In the case of fossils, all this wonder does not work, because the tissues have mineralized, losing the places to which the antibodies should bind. The counterpart to all this is that, if applied to a fossil, they adhere to it by dyeing it, it means that they have found non-fossilized tissue. So that was what the team did, and the result was incredible.
This fossil may contain traces
They tested various markers and found unfossilized fragments of collagen and other molecules that, on their own, would have been a first-rate discovery. However, that was not all. The structure that appeared to be chromosome-condensed DNA had been stained with precisely the antibodies made to detect genetic material.
This is what we know for now, and although it may seem little is great news. Most likely, these are completely washed-out remains and it is impossible to obtain relevant information on the genetic sequence of the dinosaur. However, these traces are a song of hope. They tell us that there must be conditions in which the DNA manages to survive a time enormously superior to what we had thought until now. The reason for this exceptional conservation is not entirely clear, although it is pointed out that, since the DNA was condensed into chromosomes and was in cartilage instead of bone (which is less porous), it could have been more protected from the inclemencies of the environment .
However, you may have read some criticism of his work. Some researchers suggest that this DNA could be a contamination, not really from the dinosaur, but from some microorganism that had colonized the sample or even from the researchers themselves. The answer of the authors of the article is clear: the study has been done in conditions of extreme care and the location of the dye coincides with the place where the chromosomes appeared to be.
In any case, it is sensible criticism. Working with DNA is very sensitive and contamination is so easy that sterile conditions become almost an obsession for scientists. It is early to say beyond a doubt that the DNA remains are really hadrosaurs, and although it is convenient to remain skeptical, if they are finally right, it could be one of the greatest discoveries of the last decades. Perhaps not as a promise of de-extinction, but as an immeasurable step in the field of molecular paleontology, helping us to understand better than ever who those strange ancestors of our birds were.
DON’T NECK IT:
- Ancient DNA studies, as they are called, date back to the 1980s.
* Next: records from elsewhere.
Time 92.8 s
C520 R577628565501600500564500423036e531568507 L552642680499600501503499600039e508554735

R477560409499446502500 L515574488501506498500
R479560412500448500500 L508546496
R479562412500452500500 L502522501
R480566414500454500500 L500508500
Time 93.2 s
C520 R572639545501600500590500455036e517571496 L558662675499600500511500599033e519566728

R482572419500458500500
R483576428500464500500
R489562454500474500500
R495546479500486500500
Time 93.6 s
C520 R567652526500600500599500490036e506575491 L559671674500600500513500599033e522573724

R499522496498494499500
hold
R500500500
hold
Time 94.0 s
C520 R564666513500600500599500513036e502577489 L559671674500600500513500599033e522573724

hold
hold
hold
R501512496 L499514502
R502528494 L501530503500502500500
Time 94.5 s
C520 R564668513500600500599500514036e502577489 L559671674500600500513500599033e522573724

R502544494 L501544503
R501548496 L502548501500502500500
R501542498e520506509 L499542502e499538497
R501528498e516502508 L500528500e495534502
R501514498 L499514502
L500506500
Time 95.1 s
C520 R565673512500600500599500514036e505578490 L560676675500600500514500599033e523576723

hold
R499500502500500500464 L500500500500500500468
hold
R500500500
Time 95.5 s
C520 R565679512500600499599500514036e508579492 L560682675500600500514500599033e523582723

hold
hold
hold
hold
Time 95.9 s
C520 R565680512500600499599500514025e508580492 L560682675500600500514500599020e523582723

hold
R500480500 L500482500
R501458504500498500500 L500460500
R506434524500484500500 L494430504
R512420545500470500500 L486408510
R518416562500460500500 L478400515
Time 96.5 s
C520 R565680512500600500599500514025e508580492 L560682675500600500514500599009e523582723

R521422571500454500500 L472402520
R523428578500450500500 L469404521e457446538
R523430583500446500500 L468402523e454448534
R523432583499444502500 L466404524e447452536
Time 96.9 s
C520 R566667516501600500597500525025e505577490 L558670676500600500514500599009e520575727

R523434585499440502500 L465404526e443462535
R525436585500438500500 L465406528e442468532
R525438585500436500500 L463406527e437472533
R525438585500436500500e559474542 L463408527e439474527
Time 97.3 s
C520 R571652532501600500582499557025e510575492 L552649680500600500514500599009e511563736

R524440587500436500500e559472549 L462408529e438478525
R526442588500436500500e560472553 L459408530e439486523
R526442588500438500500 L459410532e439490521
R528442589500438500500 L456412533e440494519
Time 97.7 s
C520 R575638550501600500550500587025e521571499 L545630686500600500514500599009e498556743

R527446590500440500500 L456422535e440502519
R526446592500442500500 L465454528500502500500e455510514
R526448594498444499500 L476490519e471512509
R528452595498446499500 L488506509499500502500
They are nothing new and traces of readable DNA were found at that time in a dissected specimen of quagga (Equus quagga quagga) from the University of Berkeley, an extinct subspecies of common zebra.
- When making this kind of discovery, other scientists are quick to suggest that it could be due to a mistake by the researchers. However, we are facing a fairly safe case and the possibility of contamination is low, although it exists, of course.
- Bailleul, Alida M et al. “Evidence Of Proteins, Chromosomes And Chemical Markers Of DNA In Exceptionally Preserved Dinosaur Cartilage”. National Science Review, 2020. Oxford University Press (OUP), doi: 10.1093 / nsr / nwz206. Accessed 13 Mar 2020.
- Yamagata, Kazuo et al. “Signs Of Biological Activities Of 28,000-Year-Old Mammoth Nuclei In Mouse Oocytes Visualized By Live-Cell Imaging”. Scientific Reports, vol 9, no. 1, 2019. Springer Science And Business Media LLC, doi: 10.1038 / s41598-019-40546-1. Accessed 13 Mar 2020.